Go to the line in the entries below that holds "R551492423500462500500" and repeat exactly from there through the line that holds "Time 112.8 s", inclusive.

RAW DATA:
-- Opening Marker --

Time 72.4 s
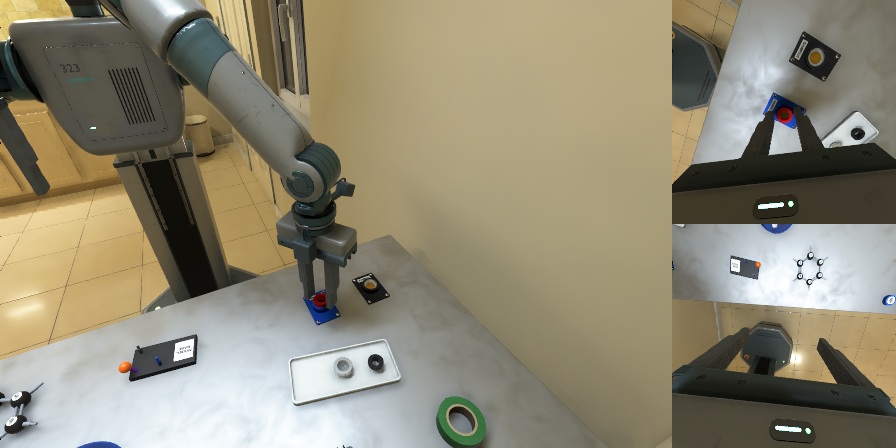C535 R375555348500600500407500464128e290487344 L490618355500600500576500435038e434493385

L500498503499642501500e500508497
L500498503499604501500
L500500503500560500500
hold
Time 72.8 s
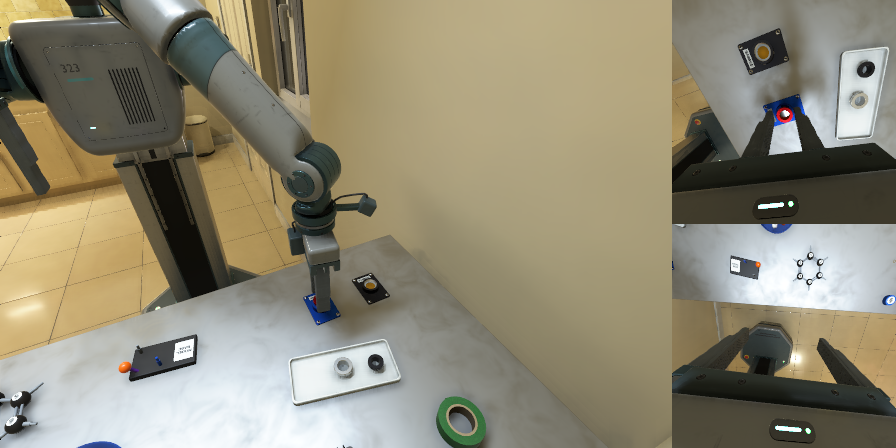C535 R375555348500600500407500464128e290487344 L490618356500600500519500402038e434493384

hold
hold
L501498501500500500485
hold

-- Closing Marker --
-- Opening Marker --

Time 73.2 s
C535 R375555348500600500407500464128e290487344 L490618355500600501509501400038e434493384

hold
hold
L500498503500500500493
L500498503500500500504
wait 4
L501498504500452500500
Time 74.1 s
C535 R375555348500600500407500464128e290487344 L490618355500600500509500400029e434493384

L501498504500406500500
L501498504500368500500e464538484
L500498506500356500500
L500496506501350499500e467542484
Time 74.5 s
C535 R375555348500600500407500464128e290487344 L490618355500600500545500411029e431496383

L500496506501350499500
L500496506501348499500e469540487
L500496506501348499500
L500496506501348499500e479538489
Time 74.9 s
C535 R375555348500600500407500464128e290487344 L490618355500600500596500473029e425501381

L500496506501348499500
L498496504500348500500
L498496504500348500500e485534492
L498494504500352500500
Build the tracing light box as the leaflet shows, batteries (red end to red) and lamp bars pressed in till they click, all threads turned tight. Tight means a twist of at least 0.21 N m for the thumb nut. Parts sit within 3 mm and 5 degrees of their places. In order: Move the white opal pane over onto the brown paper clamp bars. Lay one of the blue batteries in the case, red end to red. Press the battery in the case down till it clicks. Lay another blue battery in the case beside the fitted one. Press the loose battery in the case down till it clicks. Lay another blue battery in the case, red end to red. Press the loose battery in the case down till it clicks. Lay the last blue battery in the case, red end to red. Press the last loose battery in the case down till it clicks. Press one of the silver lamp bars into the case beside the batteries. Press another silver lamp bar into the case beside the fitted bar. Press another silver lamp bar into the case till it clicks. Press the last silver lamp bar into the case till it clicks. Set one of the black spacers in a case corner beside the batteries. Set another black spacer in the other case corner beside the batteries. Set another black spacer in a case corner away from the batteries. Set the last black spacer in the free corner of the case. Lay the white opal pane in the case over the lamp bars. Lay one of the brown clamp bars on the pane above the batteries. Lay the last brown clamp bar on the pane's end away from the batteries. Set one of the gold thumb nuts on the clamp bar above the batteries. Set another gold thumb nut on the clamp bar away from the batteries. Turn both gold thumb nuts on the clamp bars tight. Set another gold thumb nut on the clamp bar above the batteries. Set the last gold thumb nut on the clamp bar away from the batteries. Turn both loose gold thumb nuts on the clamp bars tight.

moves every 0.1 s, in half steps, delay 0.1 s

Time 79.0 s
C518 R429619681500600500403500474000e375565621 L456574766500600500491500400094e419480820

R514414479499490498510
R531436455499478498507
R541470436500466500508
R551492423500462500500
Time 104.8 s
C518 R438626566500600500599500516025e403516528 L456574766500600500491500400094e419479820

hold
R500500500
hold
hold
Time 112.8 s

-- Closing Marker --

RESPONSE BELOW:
R551492423500462500500
Time 104.8 s
C518 R438626566500600500599500516025e403516528 L456574766500600500491500400094e419479820

hold
R500500500
hold
hold
Time 112.8 s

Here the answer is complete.